We conclude that petal growth in Eustoma is divided into four phases, based on the activities of cell division and expansion, and that petal growth in the final phase is mainly due to cell expansion with marked enlargement of vacuoles.
Petal growth associated with flower opening is due to cell expansion. To elucidate the role of soluble carbohydrates in expansion of petal cells in Eustoma grandiflorum, its soluble carbohydrates were identified, and changes in their subcellular concentrations during flower opening were investigated. In addition to glucose, fructose, sucrose, and myo-inositol, D-bornesitol was identified using 1 H-NMR. D-Bornesitol was the major soluble carbohydrate in leaves and stems. Given that cyclitols are known to be the translocated carbohydrates in alfalfa, phloem exudate was analyzed. However, the translocated carbohydrate was suggested to be sucrose, and not D-bornesitol. In the petals, glucose and sucrose content increased whereas D-bornesitol and myo-inositol contents were almost constant during flower opening. The fructose content in petals was very low. Glucose, sucrose, myo-inositol, and D-bornesitol were found mainly in the vacuole, although sucrose was also found in the cytoplasm.

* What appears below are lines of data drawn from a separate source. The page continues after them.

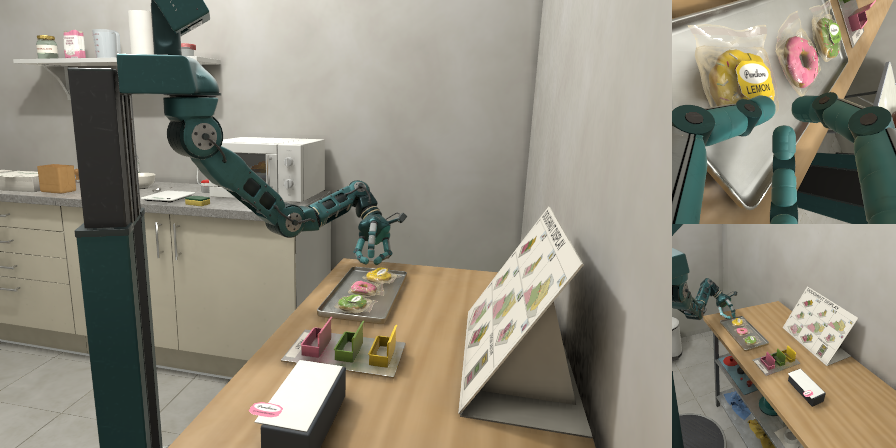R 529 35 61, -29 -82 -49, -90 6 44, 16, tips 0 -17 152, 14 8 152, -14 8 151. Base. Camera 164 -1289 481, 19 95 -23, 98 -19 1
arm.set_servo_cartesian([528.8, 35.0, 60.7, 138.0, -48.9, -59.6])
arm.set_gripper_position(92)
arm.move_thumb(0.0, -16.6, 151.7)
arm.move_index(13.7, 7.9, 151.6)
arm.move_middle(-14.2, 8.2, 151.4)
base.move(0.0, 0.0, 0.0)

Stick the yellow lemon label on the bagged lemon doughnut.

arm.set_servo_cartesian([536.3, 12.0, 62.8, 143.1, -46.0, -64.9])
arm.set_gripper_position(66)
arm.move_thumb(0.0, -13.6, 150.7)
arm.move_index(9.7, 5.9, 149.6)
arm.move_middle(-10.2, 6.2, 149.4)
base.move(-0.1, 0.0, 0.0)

In the petals of open flowers, glucose and sucrose concentrations in the vacuole increased to 60 and 53 mM. Inorganic ion concentrations in the symplast and apoplast did not increase during flower opening. The osmotic potential of the symplast and apoplast in the petals was lower at the open stage than the potential of those at the bud stage, and this difference was mainly attributed to increases in glucose and sucrose concentrations. The results suggest that the accumulation of glucose and sucrose in the vacuole reduces the symplastic osmotic potential, which appears to be involved in the cell expansion associated with flower opening, but that the contribution of D-bornesitol as an osmoticum to cell expansion is limited in Eustoma.